Garage Gym
(180#Incline)5,5,5,5,4+135x8,7P
(105#Squat)3x10+3holds
(60#DBShldr)8,5,50x6,45x8
(25#Fly)10,20x15
(45#Crunch)2x10
(105#RGBP)10,125x6
(80#Skull/Press)8/8,70x9/9
(Crunch)2x12
(BandExt)10,7
26 + 52 + 15 = 93 mins
Push day. Started with incline and bumped the weight by 5#'s from last WO since I still hit 5x5. I got 5,5,5,5,4 with this weight and was very pleased with the effort. I barely got the 4th rep on the last set, so I wasn't that close to 5x5, but happy with the progression. I'll hit this weight again this weekend. Knees are FINALLY starting to feel a bit better so we did light squat for 3 sets and then got into deep squat position and did holds of about 20 seconds.

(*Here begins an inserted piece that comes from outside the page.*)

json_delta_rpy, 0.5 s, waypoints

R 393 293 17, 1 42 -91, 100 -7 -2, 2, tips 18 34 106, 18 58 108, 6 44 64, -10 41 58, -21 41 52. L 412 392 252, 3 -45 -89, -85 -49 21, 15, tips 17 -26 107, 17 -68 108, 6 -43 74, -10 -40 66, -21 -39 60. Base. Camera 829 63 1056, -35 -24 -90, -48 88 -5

Next we did shoulder press. First set with 60#'s felt good, died on the 2nd. Reduced weight the next 2 sets. Then we did incline fly's with heavy crunches. Next we did 2 sets of Revers Grip Bench Press for triceps. Started a bit too light, felt pretty good. Flat pressing still bothers my shoulder though, even reverse and close grip. Next we did skull/presses with crunches. Finished up with band extensions with our new bands from EliteFTS. Similar to rope extensions, but with the heavy bands. Great WO. Very pleased.
Nutrition/Weight:
I weighed 192.8 this morning. Down from 200#'s on Monday.